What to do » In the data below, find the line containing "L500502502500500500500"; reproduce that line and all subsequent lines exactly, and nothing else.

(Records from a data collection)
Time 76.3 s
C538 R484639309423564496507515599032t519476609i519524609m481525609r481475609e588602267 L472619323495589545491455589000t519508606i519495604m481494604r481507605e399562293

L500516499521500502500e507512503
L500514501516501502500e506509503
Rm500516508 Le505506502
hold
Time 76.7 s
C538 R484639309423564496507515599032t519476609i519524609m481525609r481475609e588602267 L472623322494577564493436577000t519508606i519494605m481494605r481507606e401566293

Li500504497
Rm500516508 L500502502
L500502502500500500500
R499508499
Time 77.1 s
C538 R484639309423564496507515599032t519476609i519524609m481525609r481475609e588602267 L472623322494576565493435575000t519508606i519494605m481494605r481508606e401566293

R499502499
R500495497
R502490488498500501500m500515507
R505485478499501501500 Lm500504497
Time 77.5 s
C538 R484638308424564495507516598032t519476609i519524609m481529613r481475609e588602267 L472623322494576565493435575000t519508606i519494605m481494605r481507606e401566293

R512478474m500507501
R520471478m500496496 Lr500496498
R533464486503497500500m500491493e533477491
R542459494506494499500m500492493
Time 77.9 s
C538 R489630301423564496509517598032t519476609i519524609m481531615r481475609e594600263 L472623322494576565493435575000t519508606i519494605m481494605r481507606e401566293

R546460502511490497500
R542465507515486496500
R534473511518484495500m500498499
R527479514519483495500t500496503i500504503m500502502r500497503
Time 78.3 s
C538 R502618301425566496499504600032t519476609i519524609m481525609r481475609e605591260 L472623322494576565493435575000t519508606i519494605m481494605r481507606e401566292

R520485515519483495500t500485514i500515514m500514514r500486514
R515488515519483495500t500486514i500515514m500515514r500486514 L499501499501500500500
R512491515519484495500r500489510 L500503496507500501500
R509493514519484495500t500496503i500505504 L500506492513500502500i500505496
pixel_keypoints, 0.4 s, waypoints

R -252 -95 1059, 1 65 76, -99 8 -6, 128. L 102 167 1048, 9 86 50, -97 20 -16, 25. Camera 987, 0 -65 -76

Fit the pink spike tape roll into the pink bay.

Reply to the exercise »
L500502502500500500500
R499508499
Time 77.1 s
C538 R484639309423564496507515599032t519476609i519524609m481525609r481475609e588602267 L472623322494576565493435575000t519508606i519494605m481494605r481508606e401566293

R499502499
R500495497
R502490488498500501500m500515507
R505485478499501501500 Lm500504497
Time 77.5 s
C538 R484638308424564495507516598032t519476609i519524609m481529613r481475609e588602267 L472623322494576565493435575000t519508606i519494605m481494605r481507606e401566293

R512478474m500507501
R520471478m500496496 Lr500496498
R533464486503497500500m500491493e533477491
R542459494506494499500m500492493
Time 77.9 s
C538 R489630301423564496509517598032t519476609i519524609m481531615r481475609e594600263 L472623322494576565493435575000t519508606i519494605m481494605r481507606e401566293

R546460502511490497500
R542465507515486496500
R534473511518484495500m500498499
R527479514519483495500t500496503i500504503m500502502r500497503
Time 78.3 s
C538 R502618301425566496499504600032t519476609i519524609m481525609r481475609e605591260 L472623322494576565493435575000t519508606i519494605m481494605r481507606e401566292

R520485515519483495500t500485514i500515514m500514514r500486514
R515488515519483495500t500486514i500515514m500515514r500486514 L499501499501500500500
R512491515519484495500r500489510 L500503496507500501500
R509493514519484495500t500496503i500505504 L500506492513500502500i500505496
pixel_keypoints, 0.4 s, waypoints

R -252 -95 1059, 1 65 76, -99 8 -6, 128. L 102 167 1048, 9 86 50, -97 20 -16, 25. Camera 987, 0 -65 -76

Fit the pink spike tape roll into the pink bay.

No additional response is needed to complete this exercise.